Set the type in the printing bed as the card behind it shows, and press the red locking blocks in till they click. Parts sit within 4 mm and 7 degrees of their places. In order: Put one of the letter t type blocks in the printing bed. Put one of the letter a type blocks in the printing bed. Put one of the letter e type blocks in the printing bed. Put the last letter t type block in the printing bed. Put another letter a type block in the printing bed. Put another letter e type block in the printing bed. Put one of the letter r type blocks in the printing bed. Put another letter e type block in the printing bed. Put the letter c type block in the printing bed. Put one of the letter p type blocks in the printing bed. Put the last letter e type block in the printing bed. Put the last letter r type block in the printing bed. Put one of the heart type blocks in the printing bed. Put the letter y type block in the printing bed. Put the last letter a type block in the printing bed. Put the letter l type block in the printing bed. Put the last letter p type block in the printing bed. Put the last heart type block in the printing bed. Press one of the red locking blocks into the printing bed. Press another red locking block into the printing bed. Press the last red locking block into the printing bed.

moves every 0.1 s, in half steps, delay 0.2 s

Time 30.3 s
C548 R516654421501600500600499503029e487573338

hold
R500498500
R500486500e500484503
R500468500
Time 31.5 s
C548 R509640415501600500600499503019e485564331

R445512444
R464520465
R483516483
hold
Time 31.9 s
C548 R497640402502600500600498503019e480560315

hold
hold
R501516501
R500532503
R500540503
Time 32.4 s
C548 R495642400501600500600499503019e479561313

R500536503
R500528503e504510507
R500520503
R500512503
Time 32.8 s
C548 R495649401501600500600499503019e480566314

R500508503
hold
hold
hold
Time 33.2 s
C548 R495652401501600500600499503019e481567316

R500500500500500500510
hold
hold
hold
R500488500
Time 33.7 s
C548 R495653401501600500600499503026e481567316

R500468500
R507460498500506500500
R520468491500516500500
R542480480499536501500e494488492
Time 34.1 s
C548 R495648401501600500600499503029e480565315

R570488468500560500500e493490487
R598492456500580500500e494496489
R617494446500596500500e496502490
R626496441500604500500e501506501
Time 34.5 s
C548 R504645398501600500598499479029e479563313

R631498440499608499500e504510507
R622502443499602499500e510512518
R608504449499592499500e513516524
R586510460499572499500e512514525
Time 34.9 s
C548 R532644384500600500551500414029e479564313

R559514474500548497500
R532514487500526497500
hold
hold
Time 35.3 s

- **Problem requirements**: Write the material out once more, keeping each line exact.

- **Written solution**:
Set the type in the printing bed as the card behind it shows, and press the red locking blocks in till they click. Parts sit within 4 mm and 7 degrees of their places. In order: Put one of the letter t type blocks in the printing bed. Put one of the letter a type blocks in the printing bed. Put one of the letter e type blocks in the printing bed. Put the last letter t type block in the printing bed. Put another letter a type block in the printing bed. Put another letter e type block in the printing bed. Put one of the letter r type blocks in the printing bed. Put another letter e type block in the printing bed. Put the letter c type block in the printing bed. Put one of the letter p type blocks in the printing bed. Put the last letter e type block in the printing bed. Put the last letter r type block in the printing bed. Put one of the heart type blocks in the printing bed. Put the letter y type block in the printing bed. Put the last letter a type block in the printing bed. Put the letter l type block in the printing bed. Put the last letter p type block in the printing bed. Put the last heart type block in the printing bed. Press one of the red locking blocks into the printing bed. Press another red locking block into the printing bed. Press the last red locking block into the printing bed.

moves every 0.1 s, in half steps, delay 0.2 s

Time 30.3 s
C548 R516654421501600500600499503029e487573338

hold
R500498500
R500486500e500484503
R500468500
Time 31.5 s
C548 R509640415501600500600499503019e485564331

R445512444
R464520465
R483516483
hold
Time 31.9 s
C548 R497640402502600500600498503019e480560315

hold
hold
R501516501
R500532503
R500540503
Time 32.4 s
C548 R495642400501600500600499503019e479561313

R500536503
R500528503e504510507
R500520503
R500512503
Time 32.8 s
C548 R495649401501600500600499503019e480566314

R500508503
hold
hold
hold
Time 33.2 s
C548 R495652401501600500600499503019e481567316

R500500500500500500510
hold
hold
hold
R500488500
Time 33.7 s
C548 R495653401501600500600499503026e481567316

R500468500
R507460498500506500500
R520468491500516500500
R542480480499536501500e494488492
Time 34.1 s
C548 R495648401501600500600499503029e480565315

R570488468500560500500e493490487
R598492456500580500500e494496489
R617494446500596500500e496502490
R626496441500604500500e501506501
Time 34.5 s
C548 R504645398501600500598499479029e479563313

R631498440499608499500e504510507
R622502443499602499500e510512518
R608504449499592499500e513516524
R586510460499572499500e512514525
Time 34.9 s
C548 R532644384500600500551500414029e479564313

R559514474500548497500
R532514487500526497500
hold
hold
Time 35.3 s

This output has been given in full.